Так должно быть, если идея не дает безусловного знания, а есть только «усовершенствование» опыта! Юркевич, таким образом, не довел до конца своего учения об идеях, он не увидел специфических особенностей идеи как непосредственно данного идеального бытия, вскрывающего смысл вещей и действительно ведущего. через его уразумение к цельности и единству, в котором философия охватывает все возможные направления интерпретирующего сознания, где моральное, эстетическое и религиозное обнаруживаются не как благородный придаток к механизму мира, а как его собственное оправдание и разумная мотивация. Замечательно, что Юркевич без сожаления отбрасывает логику и уповает на веру, ценность которой видит все же в ее службе на помощь логике. Юркевич, как известно, не один решает философские вопросы в этом странном уповании. Похоже на то, как если бы человек жаждал испить от чистых струй источника, но, не желая своим сосудом «отделять» воду из него, стал бы уповать на чудо, что наступит момент и вода сама поднимется до его уст… Проще уж стать на колени и прильнуть к источнику…
Но все же нельзя не признать в этом отношении κ «источнику» одного в высшей степени важного и значительного для философии момента: здесь видно сознание того, что светлый источник не только предмет для утоления жажды, что предмет философии не есть только предмет познания, но и предмет жизни, который сам жив. Философия здесь обнаруживает такие черты, которые ставят ее в исключительное положение и придают ей исключительное значение в человеческой жизни, так как она не только род знания, но и род поведения. Специальное знание по отношению к ней — то же, что школьный учебник по отношению к жизни. И важнее, чем эта незаконченность мыслей Юркевича, чем его противоречие, его глубокое понимание смысла этого отношения. И как мы высказывали уже, думается нам, что самая незаконченность его мысли в области теоретический философии проистекала только из потребности философской полноты в ее целом и от напряженного устремления в сторону сердечных и любовных нужд и мотивов самой жизни.

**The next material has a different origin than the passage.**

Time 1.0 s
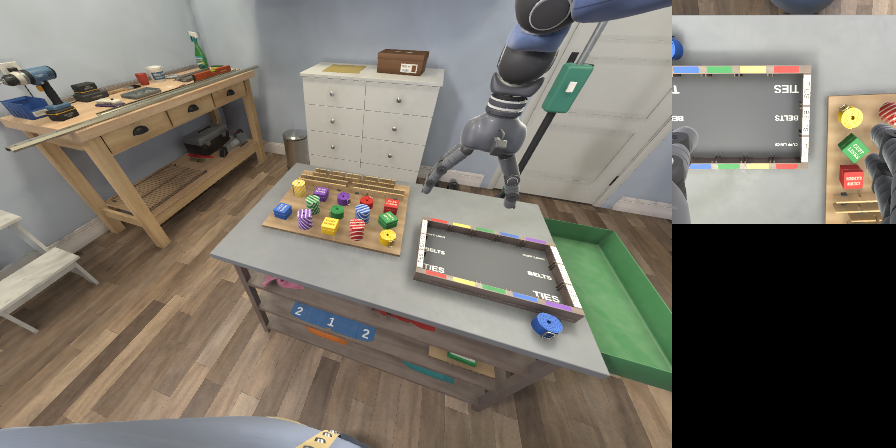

Философия, полагает Юркевич, должна быть полным и целостным знанием, но именно поэтому она не может ограничиться познанием одного только механизма мира. Между тем допущение одних только механических деятелей, как мы это видели, означало бы отрицание творческой деятельности в мире, составляющей в действительности его существо, его жизнь и душу. Признать, что и эта деятельность сводится к страдательному произведению другими причинами, не помогло бы нам решить изначально заложенного в нас стремления к цельному мировоззрению. Станем на точку зрения всеобщего механизма, и «весь мир подлежит при этом нашему представлению, как вечно текущая река; части мира выдающиеся и поражающие нас своею жизненностью и красотою обладают в истине призрачным существованием волн, которые не имеют ничего самобытного, ничего внутреннего, ничего живого и которые суть ничто пред равнодушной силой поднимающего их и уничтожающего потока. Вся вселенная есть безусловная внешность, в которой мы напрасно искали бы сре–доточных пунктов как источников ее жизни и развития, — есть действительность всецело страдательная, в которой нет места тому, что мы называем действовать, жить, наслаждаться жизнью как нашим благом, как нашим сокровищем». Вот почему философия и старается уяснить мир в идеях, захватывающих в себя самое разумную сущность с ее необходимыми атрибутами блага и красоты. Философия «пытается уяснить и обосновать то миросозерцание, которого зачатки находятся во всякой человеческой душе и которое необходимо предполагается религиозною и нравственною жизнью человечества». Вопросы об основе и цели мира, об отношении мира и человека к Богу волнуют с неподавимой энергией общечеловеческое сознание и возникают прежде всякой науки с необходимостью не временного интереса, а как духовная задача, касающаяся вечных потребностей человечества. Юркевич признает, что «философия должна быть прежде всего наукою», но он видит в то же время засвидетельствованную всей историей философии трудность «совместить полноту общечеловеческого сознания со строгостью и основательностью ученых выводов» Отсюда он заключает, что философия как целостное миросозерцание есть дело не человека, а человечества, которое не живет отвлеченным и чисто логическим сознанием, но раскрывает свою духовную жизнь во всей ее полноте и целостности в отдельных моментах философского развития.
Но откуда же берется в философии убедительность того, что выводит нас за пределы логических доказательств? Каким свойством обладают нравственные и религиозные мотивы, чтобы убеждать нас в своем достоинстве и истине?